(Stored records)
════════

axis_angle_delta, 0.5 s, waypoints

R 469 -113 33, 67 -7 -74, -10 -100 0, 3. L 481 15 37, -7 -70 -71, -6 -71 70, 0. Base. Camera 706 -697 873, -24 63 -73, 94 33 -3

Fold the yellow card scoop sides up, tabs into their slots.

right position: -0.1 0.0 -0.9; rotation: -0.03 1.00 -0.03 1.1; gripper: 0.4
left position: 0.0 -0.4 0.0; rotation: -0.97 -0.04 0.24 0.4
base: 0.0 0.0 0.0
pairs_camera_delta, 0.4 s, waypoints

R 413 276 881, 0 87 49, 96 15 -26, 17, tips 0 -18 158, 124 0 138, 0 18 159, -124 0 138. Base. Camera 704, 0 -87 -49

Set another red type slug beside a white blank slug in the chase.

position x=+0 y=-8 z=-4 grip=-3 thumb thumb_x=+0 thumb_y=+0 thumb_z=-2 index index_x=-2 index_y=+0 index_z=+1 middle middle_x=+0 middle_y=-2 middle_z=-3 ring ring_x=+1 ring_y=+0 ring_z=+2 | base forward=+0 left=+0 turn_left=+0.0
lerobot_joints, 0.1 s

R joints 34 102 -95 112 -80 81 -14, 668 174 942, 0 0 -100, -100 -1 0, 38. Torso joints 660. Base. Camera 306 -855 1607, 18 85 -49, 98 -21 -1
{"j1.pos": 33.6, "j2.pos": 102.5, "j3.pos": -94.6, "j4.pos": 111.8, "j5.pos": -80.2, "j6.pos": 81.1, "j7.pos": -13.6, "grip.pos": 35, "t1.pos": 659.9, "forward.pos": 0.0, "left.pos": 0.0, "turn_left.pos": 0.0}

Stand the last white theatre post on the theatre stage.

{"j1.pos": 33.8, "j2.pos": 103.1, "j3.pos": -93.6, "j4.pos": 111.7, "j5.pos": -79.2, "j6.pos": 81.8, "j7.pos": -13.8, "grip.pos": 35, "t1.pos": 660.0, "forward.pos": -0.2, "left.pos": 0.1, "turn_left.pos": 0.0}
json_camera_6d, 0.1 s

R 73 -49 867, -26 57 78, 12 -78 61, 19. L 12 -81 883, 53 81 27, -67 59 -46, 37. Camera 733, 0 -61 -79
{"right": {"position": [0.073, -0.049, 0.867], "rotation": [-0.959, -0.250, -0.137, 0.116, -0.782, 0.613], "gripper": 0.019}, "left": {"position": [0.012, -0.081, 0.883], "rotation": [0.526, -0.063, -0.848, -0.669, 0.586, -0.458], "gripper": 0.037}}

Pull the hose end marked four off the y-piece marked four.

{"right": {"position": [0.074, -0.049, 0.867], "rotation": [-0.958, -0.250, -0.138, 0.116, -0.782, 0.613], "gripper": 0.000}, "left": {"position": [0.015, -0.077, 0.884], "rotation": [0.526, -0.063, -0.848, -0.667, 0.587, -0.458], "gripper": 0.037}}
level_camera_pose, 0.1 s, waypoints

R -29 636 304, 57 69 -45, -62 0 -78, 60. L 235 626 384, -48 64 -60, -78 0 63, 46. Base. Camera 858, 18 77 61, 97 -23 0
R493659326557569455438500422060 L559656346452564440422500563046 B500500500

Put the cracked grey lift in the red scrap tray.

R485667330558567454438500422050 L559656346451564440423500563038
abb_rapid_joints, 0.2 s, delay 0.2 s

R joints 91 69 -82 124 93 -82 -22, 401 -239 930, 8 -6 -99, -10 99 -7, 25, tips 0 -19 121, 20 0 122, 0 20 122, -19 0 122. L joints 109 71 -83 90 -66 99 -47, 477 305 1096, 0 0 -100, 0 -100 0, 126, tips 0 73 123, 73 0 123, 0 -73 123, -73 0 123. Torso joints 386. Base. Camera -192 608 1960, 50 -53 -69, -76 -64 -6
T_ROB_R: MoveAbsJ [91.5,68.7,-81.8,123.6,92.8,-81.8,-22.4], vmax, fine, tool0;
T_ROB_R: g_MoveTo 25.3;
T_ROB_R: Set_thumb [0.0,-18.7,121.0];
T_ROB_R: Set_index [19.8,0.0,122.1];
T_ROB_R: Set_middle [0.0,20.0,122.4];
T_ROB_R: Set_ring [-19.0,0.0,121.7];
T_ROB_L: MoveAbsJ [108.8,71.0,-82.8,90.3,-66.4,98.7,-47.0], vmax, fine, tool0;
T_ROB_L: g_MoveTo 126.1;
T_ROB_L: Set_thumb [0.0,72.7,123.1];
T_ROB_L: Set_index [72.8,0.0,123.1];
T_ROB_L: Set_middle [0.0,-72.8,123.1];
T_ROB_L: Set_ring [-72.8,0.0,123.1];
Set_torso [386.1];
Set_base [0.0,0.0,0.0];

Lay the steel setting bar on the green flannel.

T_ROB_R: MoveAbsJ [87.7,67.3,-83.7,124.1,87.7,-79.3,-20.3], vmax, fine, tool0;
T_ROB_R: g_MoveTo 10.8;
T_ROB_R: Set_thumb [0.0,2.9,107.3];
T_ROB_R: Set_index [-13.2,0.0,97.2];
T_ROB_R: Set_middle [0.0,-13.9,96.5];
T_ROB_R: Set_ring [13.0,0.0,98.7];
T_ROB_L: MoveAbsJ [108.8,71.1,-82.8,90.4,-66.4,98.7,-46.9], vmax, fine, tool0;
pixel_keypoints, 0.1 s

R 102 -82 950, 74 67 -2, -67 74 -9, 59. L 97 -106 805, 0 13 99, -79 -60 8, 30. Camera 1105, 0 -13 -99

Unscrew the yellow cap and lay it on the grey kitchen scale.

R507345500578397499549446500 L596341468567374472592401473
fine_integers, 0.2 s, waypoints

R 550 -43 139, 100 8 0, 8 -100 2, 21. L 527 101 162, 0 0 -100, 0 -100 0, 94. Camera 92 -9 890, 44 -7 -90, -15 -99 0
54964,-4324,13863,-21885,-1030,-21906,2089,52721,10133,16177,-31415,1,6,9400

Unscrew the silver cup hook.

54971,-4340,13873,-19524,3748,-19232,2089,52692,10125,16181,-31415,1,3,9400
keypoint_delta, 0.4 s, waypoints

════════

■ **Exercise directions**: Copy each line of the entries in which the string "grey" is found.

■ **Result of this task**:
Put the cracked grey lift in the red scrap tray.
Unscrew the yellow cap and lay it on the grey kitchen scale.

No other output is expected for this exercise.